Ottenere la lunghezza d’onda UV perfetta
La maggior parte delle lampade UV disponibili presso i grossisti sono, in realtà, “lampade universali”: emettono un espectro di luce piuttosto ampio, sperando che tutto funzioni correttamente. Noi non lavoriamo in questo modo.
Il nostro team dedica molto tempo al tuning della lunghezza d’onda emessa dalla lampada. Perché? Perché quando si tratta di indurire un adesivo o di pulire una superficie, la precisione è fondamentale. Un piccolo spostamento di soli 10 nanometri nella lunghezza d’onda potrebbe sembrare insignificante, ma rappresenta la differenza tra un prodotto perfetto e uno rovinato.
Il segreto sta nella struttura della lampada.
Modifichiamo la composizione dei gas utilizzati e Utilizziamo involucri in quarzo di altissima purezza per ottenere esattamente quelle lunghezze d’onda desiderate: ad esempio, 253,7 nanometri per eliminare i germi, oppure specifiche lunghezze d’onda UVA per i fotoiniziatori. Utilizziamo quarzo sintetico di alta purezza, perché il vetro di scarsa qualità assorbe l’energia UV prima ancora che questa possa essere emessa dalla lampada. Inoltre, il vetro di bassa qualità fa sì che la lampada diventi troppo calda, riducendo così l’efficacia della stessa.
Il problema del calore
Le lampade UV ad alta intensità diventano molto calde. Bilanciamo quindi la potenza elettrica in modo che gli elettrodi non si brucino.
Ma c’è un altro aspetto importante: bisogna abbinare le impostazioni del balast alla nostra specifica tecnica. So che è tentante aumentare la potenza della lampada per ottenere risultati migliori, ma è una trappola. Si ottiene sicuramente un po’ più di intensità luminosa, ma le lampade si distruggono molto più rapidamente.

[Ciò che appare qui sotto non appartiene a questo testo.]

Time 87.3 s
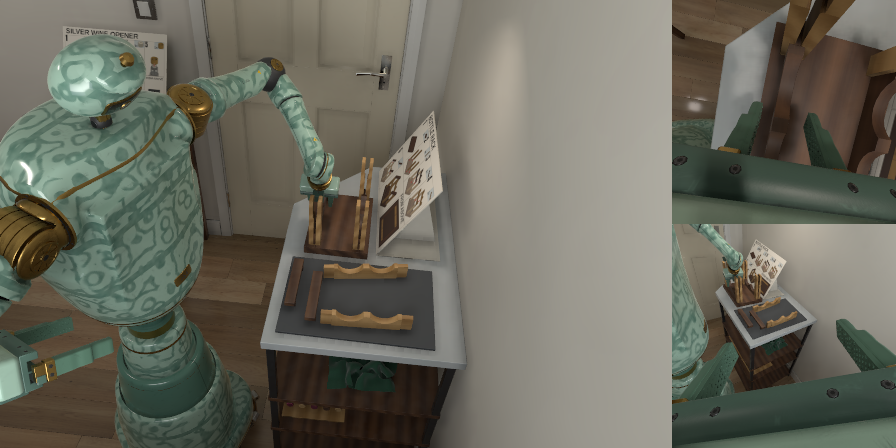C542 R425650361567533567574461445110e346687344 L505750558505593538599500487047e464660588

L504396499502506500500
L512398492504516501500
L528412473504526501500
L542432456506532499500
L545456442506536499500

Non ne vale davvero la pena.
Utilizzo pratico
Abbiamo progettato queste lampade come sostituti semplici per le lampade industriali esistenti. Niente complicazioni. Abbiamo anche definito le caratteristiche dei connettori per garantire stabilità sotto carichi elevati, evitando problemi legati ai arcoidi all’altezza della base della lampada.
Vi forniremo anche i dati spettrali necessari, così potrete calibrare i sensori e assicurarvi che la velocità di produzione corrisponda effettivamente a quella di indurimento del materiale. Niente supposizioni.